Jetzt stand für Harry Handball der Entschluss endgültig fest. „ Kalli ist der gesuchte Mann“. Die Mannschaft hatte endlich einen Torwart.


Der Parcours wurde gemeinsam abgebaut und nach einer kurzen Trinkpause ging es dann zum wohl verdienten Handballspiel 5 gegen 4 auf ein Tor.

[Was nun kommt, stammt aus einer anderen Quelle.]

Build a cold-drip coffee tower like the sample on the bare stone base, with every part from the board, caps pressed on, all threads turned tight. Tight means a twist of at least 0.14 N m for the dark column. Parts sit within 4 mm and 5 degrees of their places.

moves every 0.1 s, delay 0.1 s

Kalli wurde in den 3 Meter mal 2 Meter großen Kasten gestellt und eingeworfen. Dieses "Einwerfen" konnte man allerdings mit einem mittelschweren Bombardement vergleichen. Jeder Spieler gab sein Bestes und jeder versuchte zu zeigen, wer wohl den härtesten Wurf hätte. Kalli nahm vorsichtshalber Deckung und glich einem von Hunden gehetzten Reh. Manche Schüsse waren reif für die A-Jugend. Harry Handball grinste nur verdeckt und munterte Kalli auf: „ Komm Junge, die nächsten hast Du!“…

Ich möchte hier die Geschichte beenden.


Das Beispiel, ich gebe es zu, ist vielleicht ein wenig überspitzt, jedoch in manchen Passagen bestimmt nicht weit von der Realität entfernt. Aber es soll verdeutlichen, dass dieses Auswahlverfahren nicht das richtige sein kann.